The one-year anniversary was creeping around the corner when Luna and Harry finally exchanged words about the laborious favor. Truth be told, it was the last thing he expected to hear when the blonde witch waltzed into the office he shared with Neville and Ron.
"Neville's out on a sweep," Harry said absently, looking over a file.
"I know. You know how hard it is, keeping this from him?" Luna leaned on the desk her boyfriend worked from.
"Getting the right shades of black is a lot harder than you think," mused the witch. She settled unorthodox voluminous robes, deep blue underneath paint spatters, around herself. "So many nuances, which makes sense for the professor, but it can be quite challenging to mix a whole palette of subtly different blacks." Harry watched something in her face change, but he couldn't quite put his finger on it. "Neville's been letting me sample from his greenhouse for ingredients, but I know the curiosity is eating at him."
"It's not causing any problems, is it?" Harry asked warily.
"That's sweet of you to ask, but we're working together on my other project. Everything's fine." This expression, he could recognize. It was the same one Ginny had when she told him about mastering the Wronski Feint. Ron's during a round of chess with Professor McGonagall as the game fell into place. It was elation at a challenge. "This painting, the journey of it, is so alive. More than I expected." Luna added as an afterthought, "He wouldn't thank you for this, you know."

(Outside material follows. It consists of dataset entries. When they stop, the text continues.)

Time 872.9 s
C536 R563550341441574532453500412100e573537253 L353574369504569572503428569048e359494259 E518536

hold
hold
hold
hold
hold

"Professor Snape. Wouldn't thank you. He likes, liked, his privacy. It all makes sense now, even if he wouldn't want it to. Thank you for this chance to understand."

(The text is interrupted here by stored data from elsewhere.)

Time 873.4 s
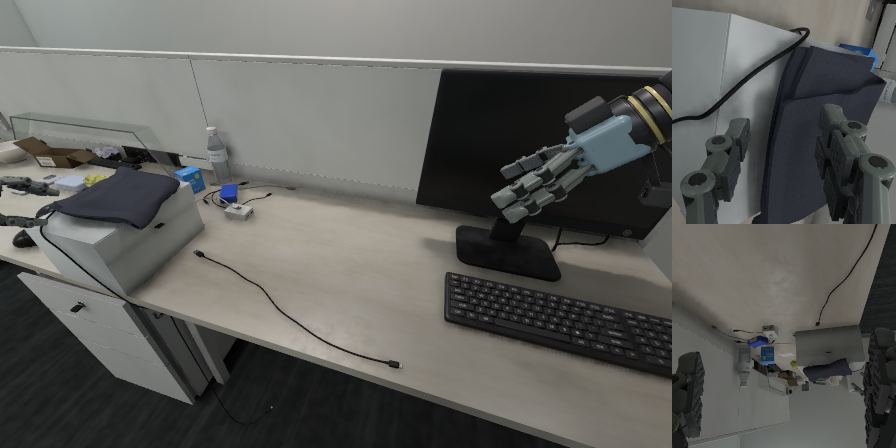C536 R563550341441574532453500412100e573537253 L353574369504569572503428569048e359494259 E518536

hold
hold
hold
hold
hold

"Most people would think you were loony for saying yes, you know," Harry leaned back in his chair. It was companionably silent for a while.
"It's only now that people are realizing that those who we love never truly leave us," was the soft reply. And she was right.

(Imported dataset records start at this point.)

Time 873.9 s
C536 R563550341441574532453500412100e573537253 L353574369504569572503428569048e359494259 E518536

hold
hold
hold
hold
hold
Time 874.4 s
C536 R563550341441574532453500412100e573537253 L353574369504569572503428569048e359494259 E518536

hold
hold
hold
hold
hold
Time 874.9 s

Harry loathed the phrase "The Final Battle." He loathed the pomp and the circumstance even more. Everyone seemed to make inordinately long speeches. Everyone. He didn't really listen to most of them, preferring to hold Ginny's hand and help Andromeda settle the squirming, wriggling baby that was his godson. He ignored the awards, as best as he could. His ribs would be bruised from Ginny getting his attention so he'd walk up onstage promptly. He didn't pay attention until a painting was revealed.
It hung on the wall where the Room of Requirement once opened its door. It received considerable attention, for it was the newest painting in half a century. Dean, Luna, and Dennis by extension, hadn't had to pay for drinks since its unveiling.
Harry agreed, it was marvelous. Full of smiling faces, though one scarred one was scowling, the beloved deceased from the Order and DA waved at passersby. He'd hugged Hermione harder, gripped Ron's hand more firmly, lingered while kissing Ginny, and spent more time with Teddy after seeing it.
The mural had received so much attention, that another new addition went unnoticed. Luna had completed his request despite N.E.W.T. preparation and the tribute to the fallen. Getting it hung next to Dumbledore's had taken his Cloak, Luna's prior experience at sneaking into the office, and outgoing Headmistress McGonagall's opportune absence.
People who noticed it saw the dim figure of a man hunched over a cauldron. The more perceptive looked harder and they saw deep colors-reds, blues, greens, even purples-in the liberally used black, giving it depth. The man attentively tended to an emerald potion with golden fumes rising from it. one hand stirred whilst the other annotated passages in the book by his side. Only the most observant saw white petals and the crimson ribbon peeking through pages, marking his place.
Most would refuse to acknowledge it, Harry knew. The truth of Severus Snape was too much for some to accept. His tenure at Hogwarts would always be associated with the darkest days of the Second War. But those who gave the portrait a chance-and the numbers grew every few years-would always see the dark eyes gleam with determination and bravery. Always.